Не могу даже рассказать, сколько я наслушалась неуместных комментариев, пока работала в Департаменте; некоторых сотрудников-мужчин я опасалась больше, чем заключенных. Однажды мы ехали с коллегой из одной тюрьмы в другую, и я пожаловалась на головную боль; он начал массировать мне затылок. Вместо «Какого черта?!» я, смутившись, пробормотала: «Спасибо, все-все, мне уже лучше». Подобное случилось дважды, и я жалею, что не дала ему должный отпор. Как-то раз мы с одним начальником тюрьмы, беседуя, шли по коридору, и когда проходили мимо пустой камеры, где лежали матрасы, он вдруг остановился и спросил: «Как насчет взять матрас и покувыркаться?» Он был неплохой человек, и я просто рассмеялась. Не хотелось показаться занудой, которая злится на «безобидные шутки», но подумала: «А ведь я могу моментально лишить тебя работы…» Хотя, опять же, вероятнее всего, не могла.
На собраниях мужчины, здороваясь, всегда меня обнимали. Мне вовсе не хотелось со всеми обниматься. Почему они не могли ограничиться рукопожатием, как друг с другом? Все это меня страшно злило, но я не роптала на судьбу, молча играла свою роль – иначе долго бы я там не продержалась.

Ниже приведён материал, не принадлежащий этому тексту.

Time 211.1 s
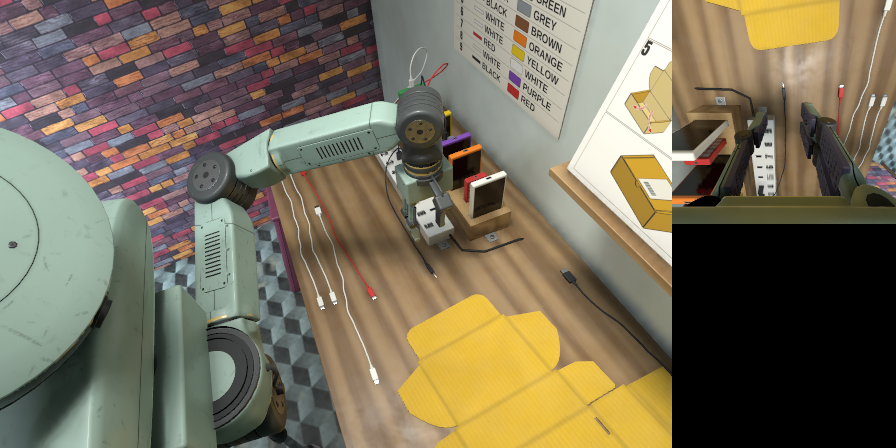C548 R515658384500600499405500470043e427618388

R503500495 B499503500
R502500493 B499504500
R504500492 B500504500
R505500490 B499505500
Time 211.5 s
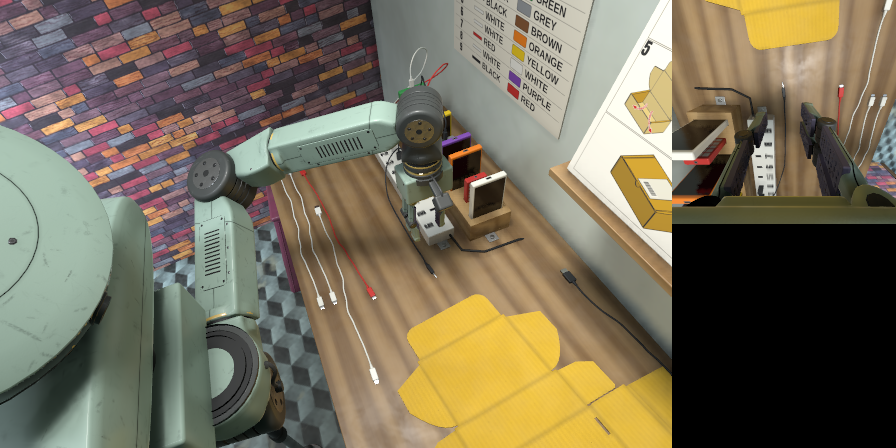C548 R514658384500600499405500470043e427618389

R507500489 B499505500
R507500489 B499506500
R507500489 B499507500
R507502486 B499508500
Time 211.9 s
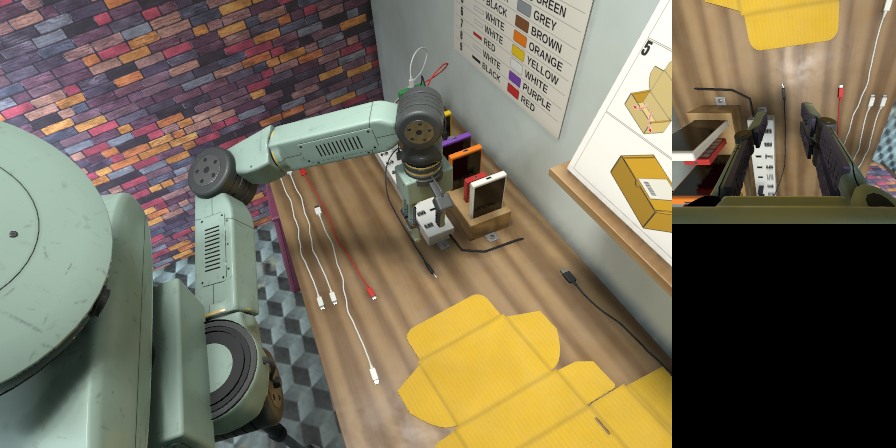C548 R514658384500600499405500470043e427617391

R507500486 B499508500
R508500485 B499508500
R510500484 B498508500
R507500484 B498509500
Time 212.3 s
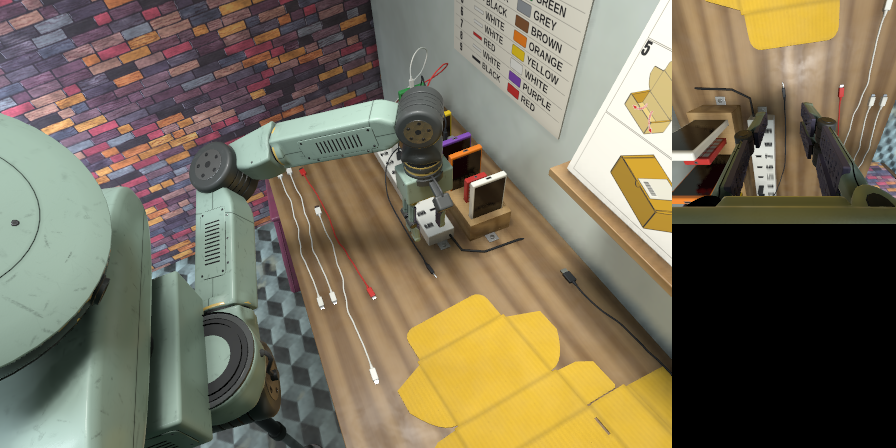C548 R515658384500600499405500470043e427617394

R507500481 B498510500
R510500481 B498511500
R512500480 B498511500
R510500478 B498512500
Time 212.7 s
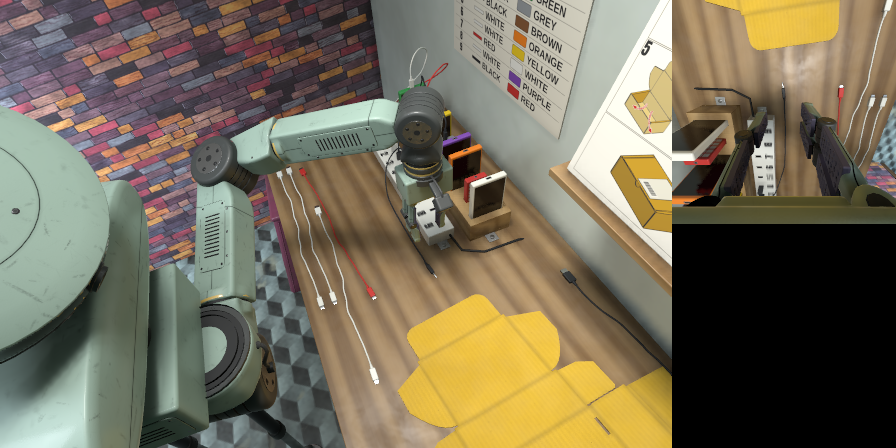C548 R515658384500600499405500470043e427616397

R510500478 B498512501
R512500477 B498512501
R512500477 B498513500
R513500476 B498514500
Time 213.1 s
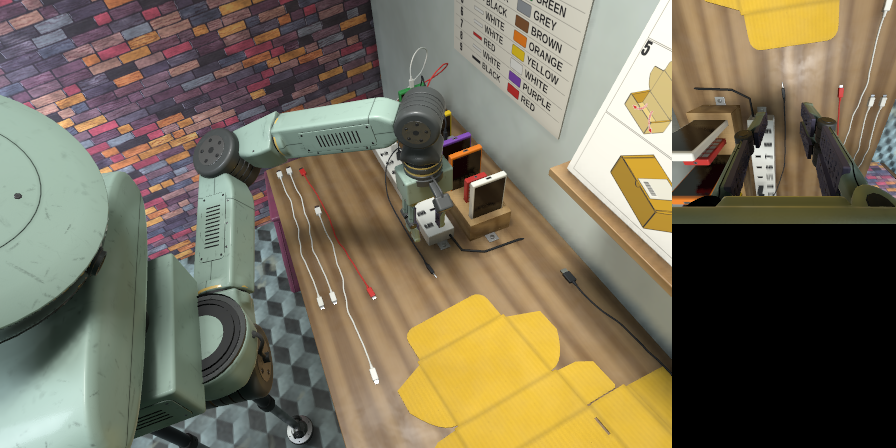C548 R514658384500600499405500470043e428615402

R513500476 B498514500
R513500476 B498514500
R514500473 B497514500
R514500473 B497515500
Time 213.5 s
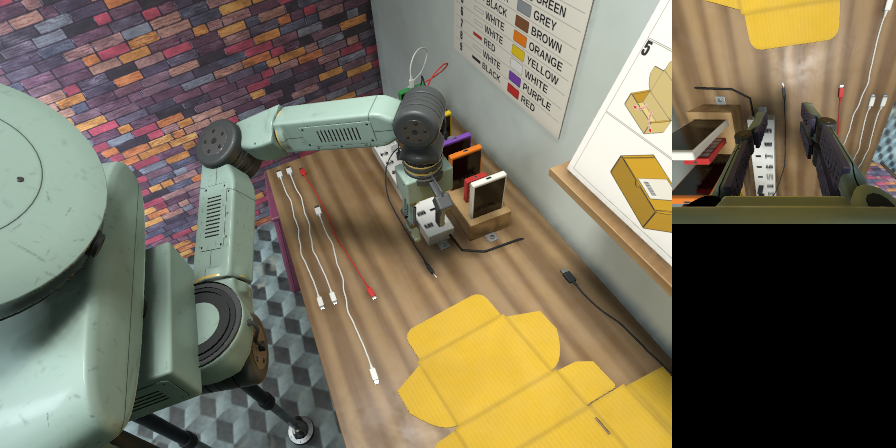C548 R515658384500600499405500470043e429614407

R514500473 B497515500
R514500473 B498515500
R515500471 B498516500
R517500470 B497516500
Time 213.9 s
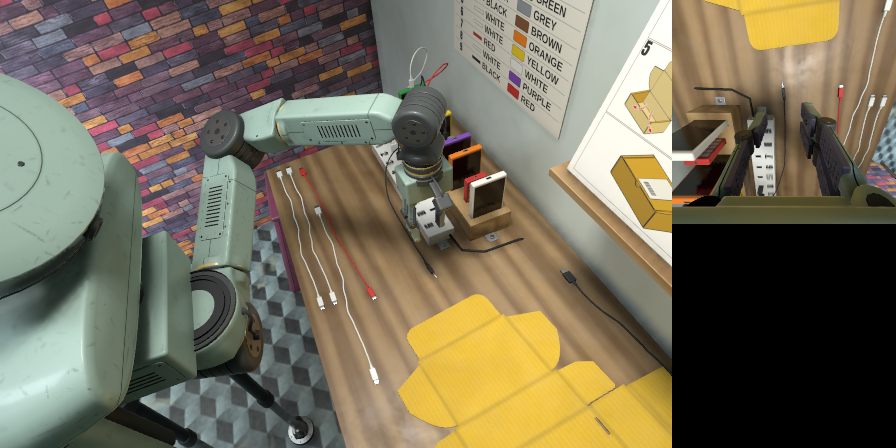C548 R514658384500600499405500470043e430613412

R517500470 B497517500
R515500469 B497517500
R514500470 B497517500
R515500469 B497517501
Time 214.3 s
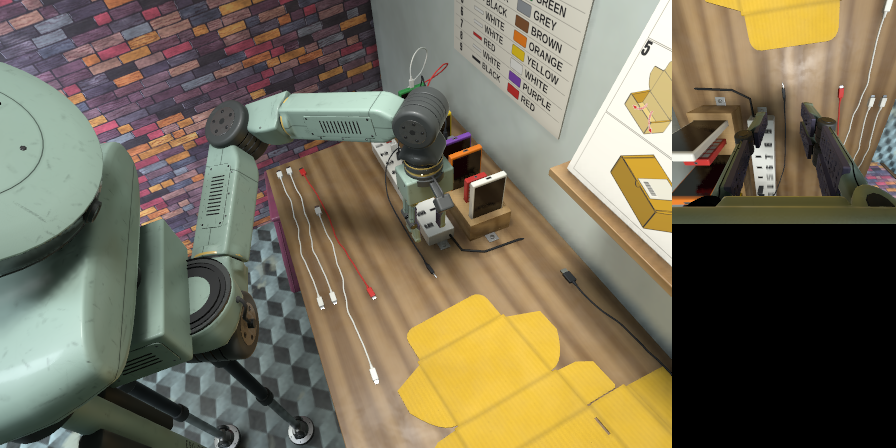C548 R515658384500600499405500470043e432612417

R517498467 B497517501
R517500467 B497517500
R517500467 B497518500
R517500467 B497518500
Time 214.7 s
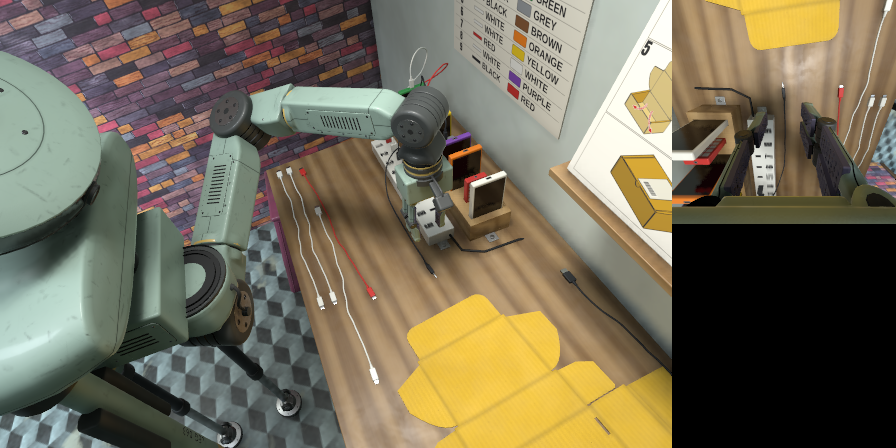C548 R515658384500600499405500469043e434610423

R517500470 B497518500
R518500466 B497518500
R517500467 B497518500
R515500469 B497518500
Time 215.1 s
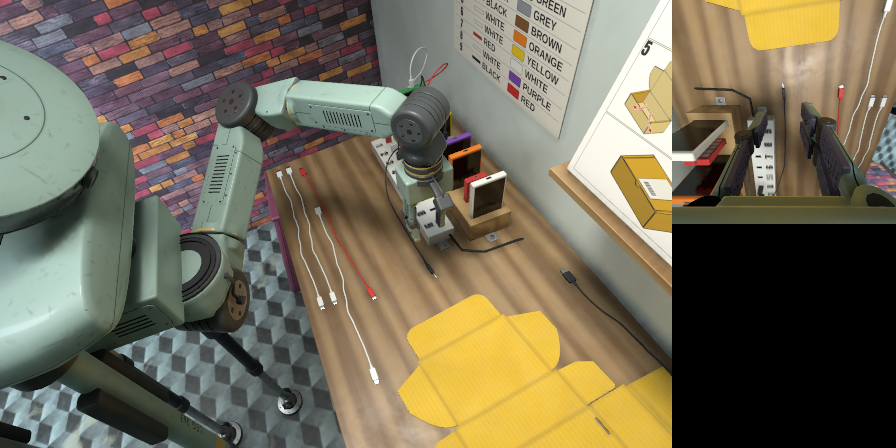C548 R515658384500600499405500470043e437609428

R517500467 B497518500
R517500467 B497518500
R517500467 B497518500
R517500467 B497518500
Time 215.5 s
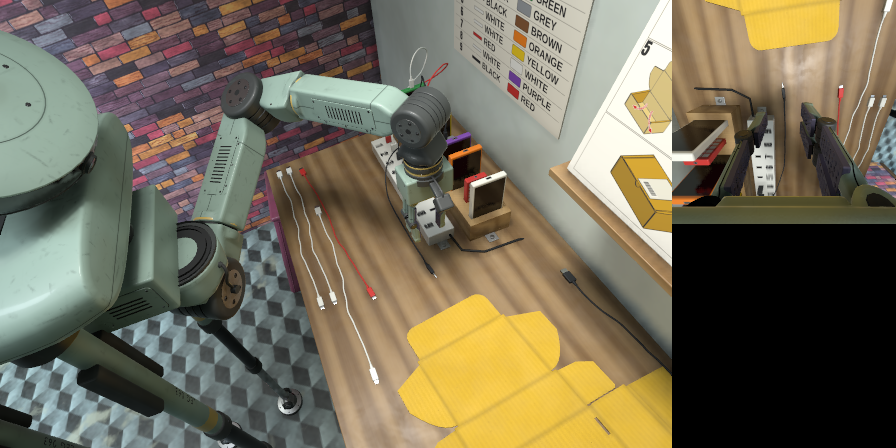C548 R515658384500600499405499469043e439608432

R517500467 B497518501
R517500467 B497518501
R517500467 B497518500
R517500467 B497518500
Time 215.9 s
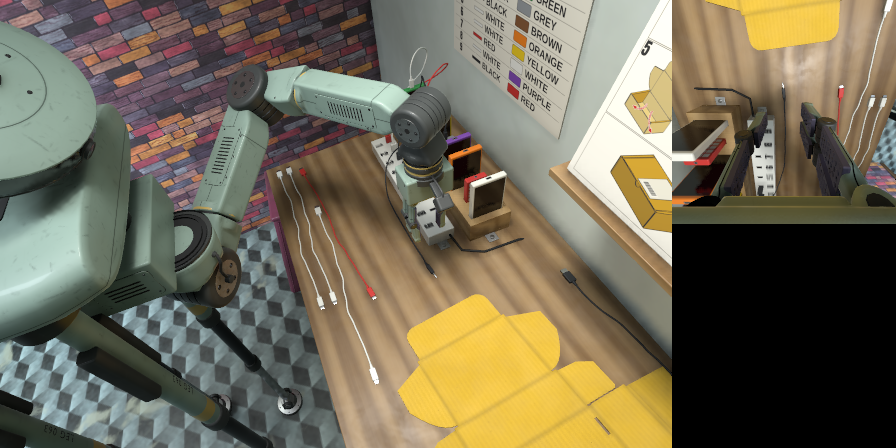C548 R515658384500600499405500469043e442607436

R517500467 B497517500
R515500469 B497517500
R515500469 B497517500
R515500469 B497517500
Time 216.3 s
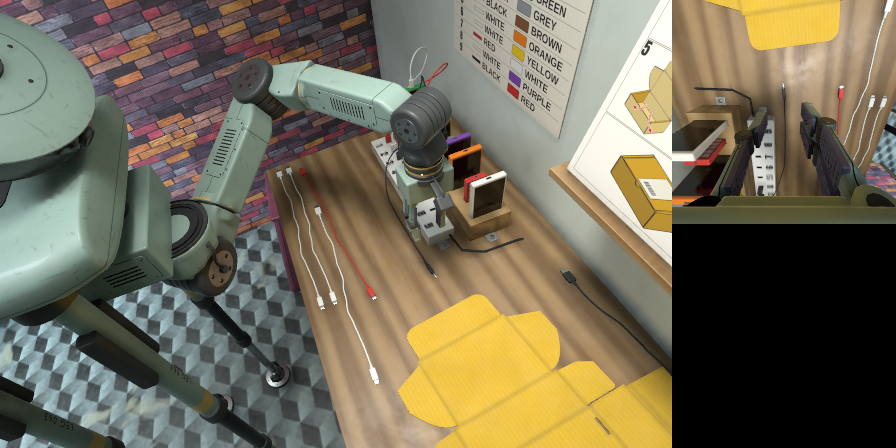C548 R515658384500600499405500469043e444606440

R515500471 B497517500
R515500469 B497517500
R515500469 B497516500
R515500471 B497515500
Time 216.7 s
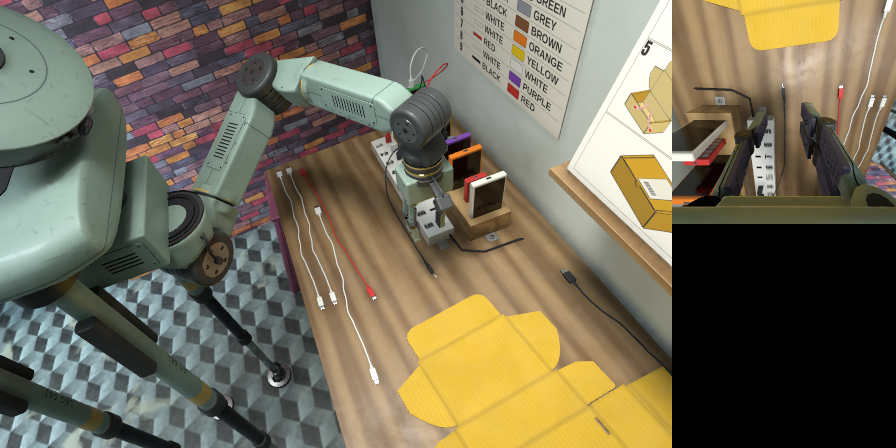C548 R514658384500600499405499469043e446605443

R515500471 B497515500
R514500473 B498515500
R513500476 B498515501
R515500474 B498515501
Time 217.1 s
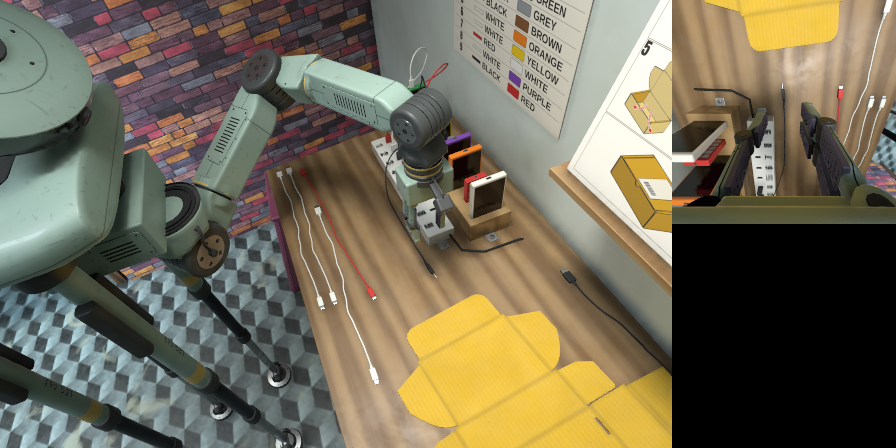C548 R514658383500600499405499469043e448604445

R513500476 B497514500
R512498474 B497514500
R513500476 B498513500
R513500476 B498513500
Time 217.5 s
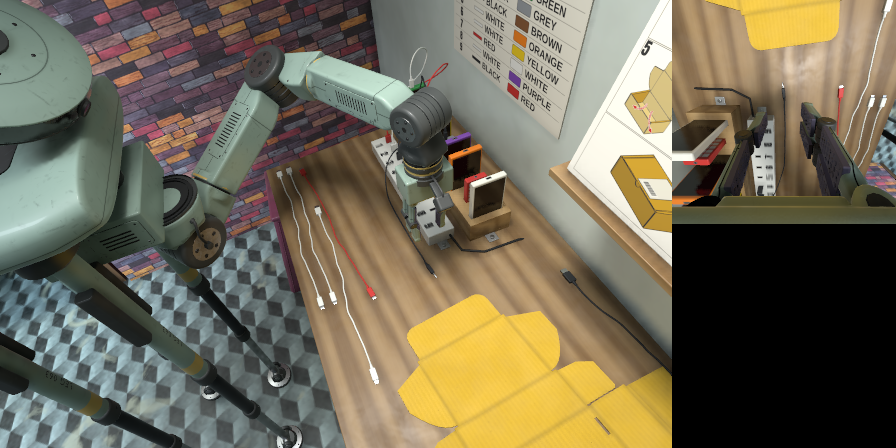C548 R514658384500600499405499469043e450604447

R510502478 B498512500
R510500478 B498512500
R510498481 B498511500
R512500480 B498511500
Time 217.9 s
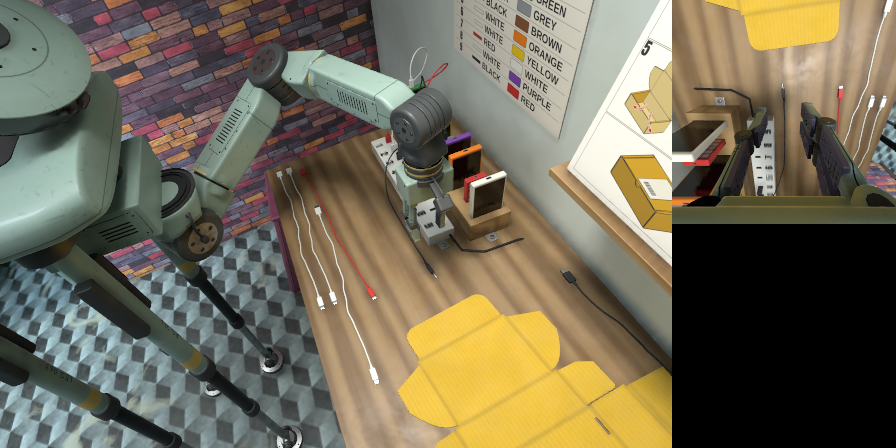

Моего нового начальника репортеры вскоре прозвали «Без комментариев», потому что он просто не хотел с ними разговаривать. По тюрьмам он не ездил и, получается, отстранился от дела – ведь репортеры бывали именно в тюрьмах. И им не очень-то нравилось получать отписки по электронке. Он с головой ушел в административные дела, вопросы бюджета (который принимался только раз в два года). Я занималась организацией интервью в отделениях смертников, в женском – по вторникам, в мужском – по средам. Журналисты стали напрямую спрашивать, чем занимается мой начальник. Жалобы на него дошли уже до канцелярии губернатора, и на каком-то мероприятии Брэд Ливингстон, новый исполнительный директор Департамента, спросил у меня: «Что вы думаете о своем новом руководителе?» – «Ничего не думаю, он пустое место». В конце концов Брэд вызвал его к себе в кабинет и посоветовал быть поэнергичнее, а когда тот не послушался, его перевели в другой департамент.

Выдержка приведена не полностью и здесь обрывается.